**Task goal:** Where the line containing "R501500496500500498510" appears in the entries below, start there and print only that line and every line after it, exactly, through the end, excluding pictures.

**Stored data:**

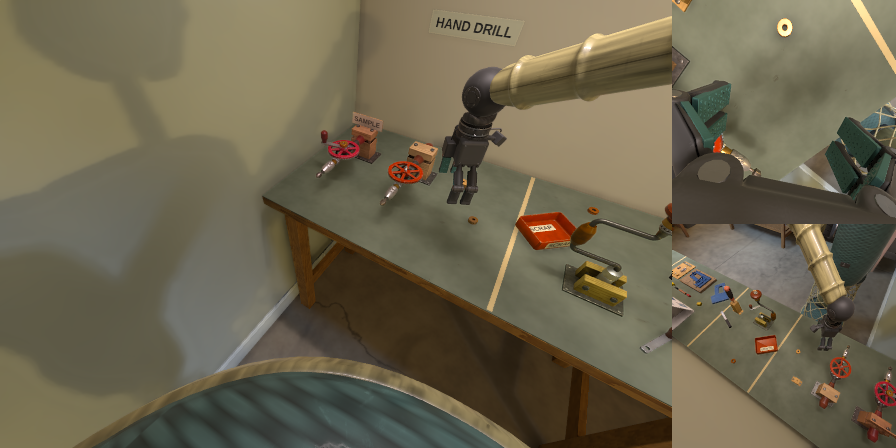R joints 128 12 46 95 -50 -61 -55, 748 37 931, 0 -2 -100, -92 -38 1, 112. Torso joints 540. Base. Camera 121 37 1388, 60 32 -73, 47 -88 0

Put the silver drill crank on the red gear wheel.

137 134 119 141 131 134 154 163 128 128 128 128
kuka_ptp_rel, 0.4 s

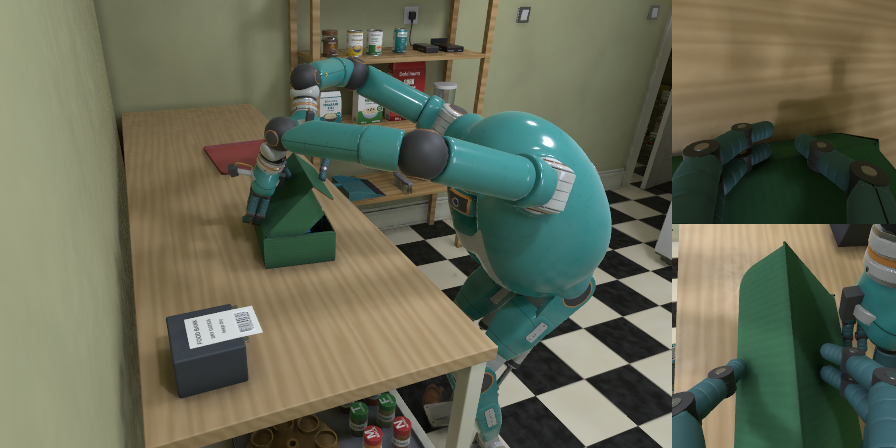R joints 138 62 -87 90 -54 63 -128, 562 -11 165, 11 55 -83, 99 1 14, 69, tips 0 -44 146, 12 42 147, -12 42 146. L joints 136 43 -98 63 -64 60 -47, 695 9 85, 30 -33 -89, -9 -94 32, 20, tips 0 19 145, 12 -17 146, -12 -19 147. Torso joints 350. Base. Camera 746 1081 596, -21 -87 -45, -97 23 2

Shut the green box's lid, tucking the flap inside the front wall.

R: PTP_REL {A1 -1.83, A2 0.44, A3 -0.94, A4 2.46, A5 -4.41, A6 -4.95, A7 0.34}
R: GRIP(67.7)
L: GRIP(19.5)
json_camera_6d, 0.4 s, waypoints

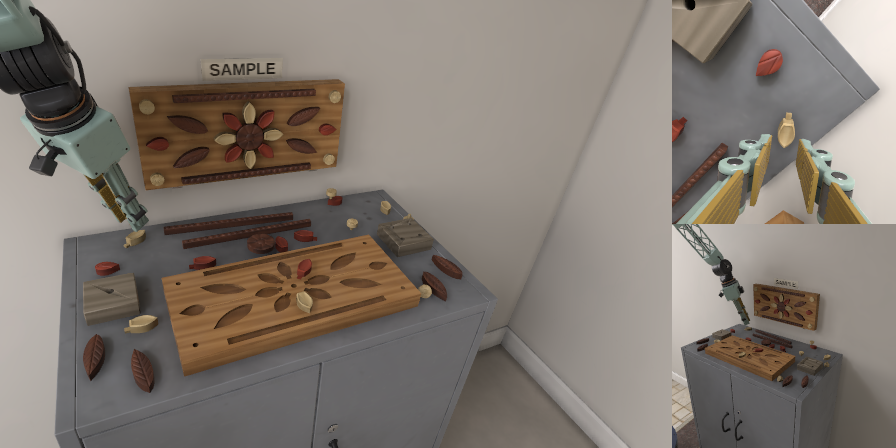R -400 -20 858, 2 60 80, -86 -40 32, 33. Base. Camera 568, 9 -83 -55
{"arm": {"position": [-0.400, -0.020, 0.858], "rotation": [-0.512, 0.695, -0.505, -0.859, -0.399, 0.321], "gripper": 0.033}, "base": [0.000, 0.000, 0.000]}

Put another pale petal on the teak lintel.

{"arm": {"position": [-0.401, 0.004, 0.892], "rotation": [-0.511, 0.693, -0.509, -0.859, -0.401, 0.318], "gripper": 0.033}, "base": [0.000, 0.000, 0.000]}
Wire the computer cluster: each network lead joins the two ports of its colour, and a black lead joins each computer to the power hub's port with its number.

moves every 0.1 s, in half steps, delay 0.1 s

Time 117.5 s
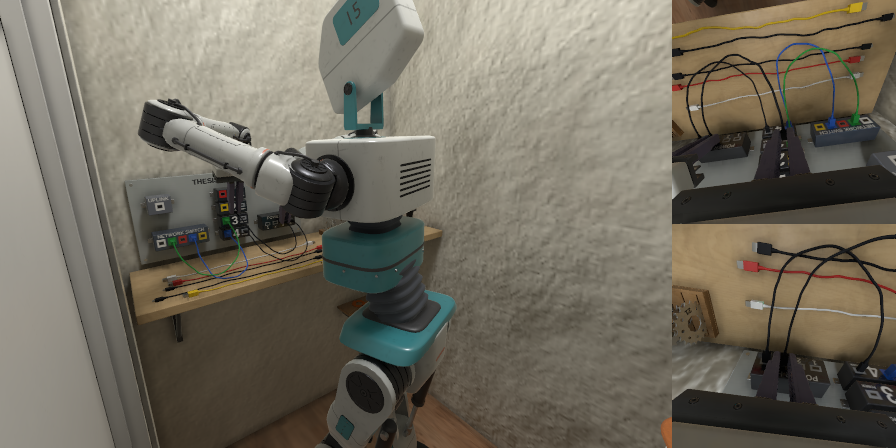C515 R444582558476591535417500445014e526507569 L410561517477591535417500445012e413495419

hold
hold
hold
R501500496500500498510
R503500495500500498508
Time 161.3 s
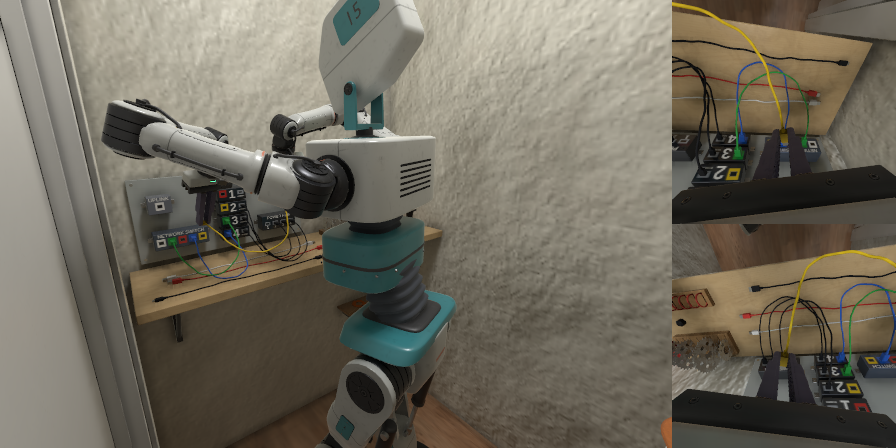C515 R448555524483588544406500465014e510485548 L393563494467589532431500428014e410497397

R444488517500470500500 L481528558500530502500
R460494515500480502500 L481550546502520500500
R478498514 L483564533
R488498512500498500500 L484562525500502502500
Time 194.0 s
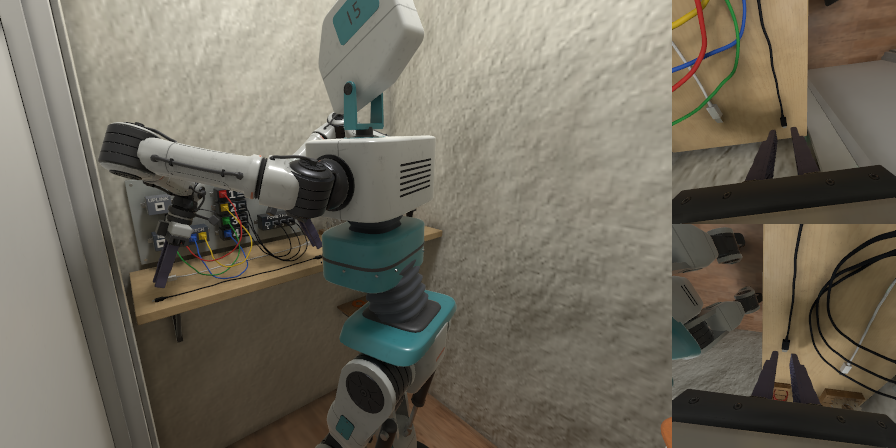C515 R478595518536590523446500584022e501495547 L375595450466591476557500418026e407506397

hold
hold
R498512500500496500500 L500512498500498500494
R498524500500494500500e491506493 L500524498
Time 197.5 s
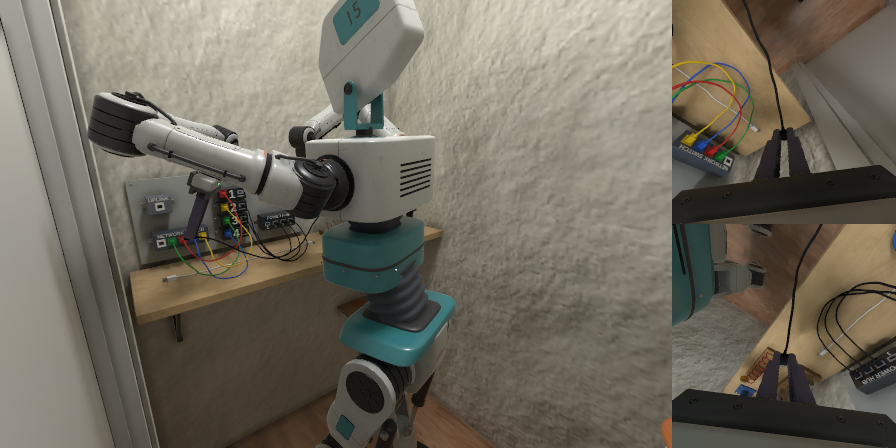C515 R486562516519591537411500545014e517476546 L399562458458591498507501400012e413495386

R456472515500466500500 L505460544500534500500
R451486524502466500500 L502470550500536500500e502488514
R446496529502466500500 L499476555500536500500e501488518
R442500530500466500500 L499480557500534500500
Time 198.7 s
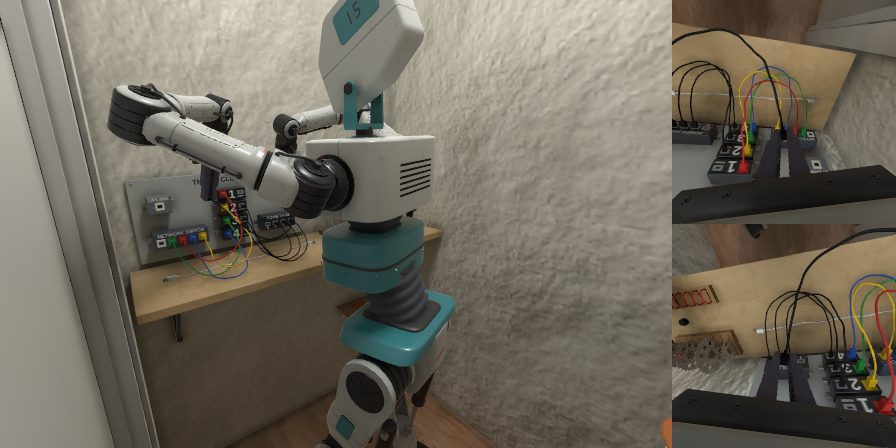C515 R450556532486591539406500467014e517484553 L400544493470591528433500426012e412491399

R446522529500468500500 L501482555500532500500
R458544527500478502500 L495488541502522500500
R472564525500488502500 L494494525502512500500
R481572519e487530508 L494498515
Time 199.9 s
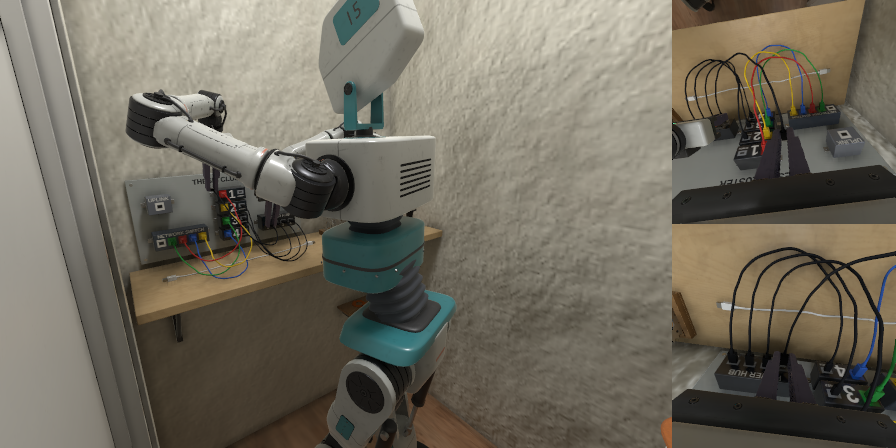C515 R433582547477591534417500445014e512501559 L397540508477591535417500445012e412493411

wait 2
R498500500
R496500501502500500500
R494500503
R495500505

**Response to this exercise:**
R501500496500500498510
R503500495500500498508
Time 161.3 s
C515 R448555524483588544406500465014e510485548 L393563494467589532431500428014e410497397

R444488517500470500500 L481528558500530502500
R460494515500480502500 L481550546502520500500
R478498514 L483564533
R488498512500498500500 L484562525500502502500
Time 194.0 s
C515 R478595518536590523446500584022e501495547 L375595450466591476557500418026e407506397

hold
hold
R498512500500496500500 L500512498500498500494
R498524500500494500500e491506493 L500524498
Time 197.5 s
C515 R486562516519591537411500545014e517476546 L399562458458591498507501400012e413495386

R456472515500466500500 L505460544500534500500
R451486524502466500500 L502470550500536500500e502488514
R446496529502466500500 L499476555500536500500e501488518
R442500530500466500500 L499480557500534500500
Time 198.7 s
C515 R450556532486591539406500467014e517484553 L400544493470591528433500426012e412491399

R446522529500468500500 L501482555500532500500
R458544527500478502500 L495488541502522500500
R472564525500488502500 L494494525502512500500
R481572519e487530508 L494498515
Time 199.9 s
C515 R433582547477591534417500445014e512501559 L397540508477591535417500445012e412493411

wait 2
R498500500
R496500501502500500500
R494500503
R495500505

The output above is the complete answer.